Senators Reach Deal on $10 Billion Covid Aid Package
Budget

Senators Reach Deal on $10 Billion Covid Aid Package

With only days left before congressional lawmakers are scheduled to leave Washington, D.C. for a two-week recess, Senate negotiators are reportedly set to announce a $10 billion Covid-19 aid package that would fund domestic vaccination, testing and treatment programs but exclude a previously proposed $5 billion for global vaccination efforts.

The deal, as reported last week, is expected to be paid for by reprogramming funds previously appropriated as part of the $1.9 trillion pandemic relief law passed in March 2021. Lawmakers couldn’t agree on how to fund the global aid.

Republicans had demanded that the latest round of Covid funding be fully offset by savings elsewhere, and some Democrats had objected to a previous compromise agreement that would have provided $15.6 billion, including the money for global vaccination, because it would have involved clawing back coronavirus aid promised to states.
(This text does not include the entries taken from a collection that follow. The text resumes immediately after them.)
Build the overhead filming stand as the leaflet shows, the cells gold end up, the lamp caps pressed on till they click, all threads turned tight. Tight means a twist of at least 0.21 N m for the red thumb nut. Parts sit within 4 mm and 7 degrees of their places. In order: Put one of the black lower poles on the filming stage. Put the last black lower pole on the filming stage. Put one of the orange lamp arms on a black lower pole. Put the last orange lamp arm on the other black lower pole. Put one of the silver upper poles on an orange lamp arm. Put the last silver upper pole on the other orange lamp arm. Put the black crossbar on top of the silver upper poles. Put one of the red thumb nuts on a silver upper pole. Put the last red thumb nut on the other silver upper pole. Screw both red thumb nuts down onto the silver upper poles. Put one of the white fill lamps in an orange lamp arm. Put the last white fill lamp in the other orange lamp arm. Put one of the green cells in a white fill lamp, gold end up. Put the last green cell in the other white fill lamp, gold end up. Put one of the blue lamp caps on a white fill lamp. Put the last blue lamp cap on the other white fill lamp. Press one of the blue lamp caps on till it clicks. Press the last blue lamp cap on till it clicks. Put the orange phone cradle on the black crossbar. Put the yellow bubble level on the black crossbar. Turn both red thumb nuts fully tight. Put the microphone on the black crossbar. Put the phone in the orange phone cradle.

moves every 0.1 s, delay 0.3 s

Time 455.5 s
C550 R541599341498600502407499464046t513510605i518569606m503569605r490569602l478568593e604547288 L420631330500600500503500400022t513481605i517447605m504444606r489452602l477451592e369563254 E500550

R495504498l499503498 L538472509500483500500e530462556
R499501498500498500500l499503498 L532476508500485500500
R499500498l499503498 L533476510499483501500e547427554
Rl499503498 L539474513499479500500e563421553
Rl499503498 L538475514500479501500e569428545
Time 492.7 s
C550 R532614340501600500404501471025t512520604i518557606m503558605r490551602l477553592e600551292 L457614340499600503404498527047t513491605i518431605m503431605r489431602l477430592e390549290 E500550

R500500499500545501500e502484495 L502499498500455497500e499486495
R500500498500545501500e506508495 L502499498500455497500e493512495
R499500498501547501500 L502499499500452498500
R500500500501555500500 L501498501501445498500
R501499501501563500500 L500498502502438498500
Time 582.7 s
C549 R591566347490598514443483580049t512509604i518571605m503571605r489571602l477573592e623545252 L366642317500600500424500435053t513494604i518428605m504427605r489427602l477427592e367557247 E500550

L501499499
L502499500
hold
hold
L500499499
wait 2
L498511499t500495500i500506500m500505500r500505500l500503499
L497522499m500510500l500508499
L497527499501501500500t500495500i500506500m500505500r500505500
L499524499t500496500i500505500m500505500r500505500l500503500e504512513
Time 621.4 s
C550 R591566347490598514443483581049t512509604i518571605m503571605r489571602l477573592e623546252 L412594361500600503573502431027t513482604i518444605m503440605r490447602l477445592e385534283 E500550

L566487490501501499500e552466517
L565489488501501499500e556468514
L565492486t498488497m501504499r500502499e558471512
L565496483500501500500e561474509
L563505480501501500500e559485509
Those state funds are not expected to be repurposed under the latest plan.

The bottom line: The emerging deal would provide less than half the $22.5 billion requested by the Biden administration, and some public health experts warn that the failure to provide money for global aid could prove costly as it may allow dangerous new coronavirus variants to emerge. “The U.S. has turned its back on the world,” Zain Rizvi, research director for consumer advocacy group Public Citizen, told The Washington Post. “Penny-pinching in a pandemic will have devastating consequences for vaccinating the world, for reducing the risk of variants, for all of us.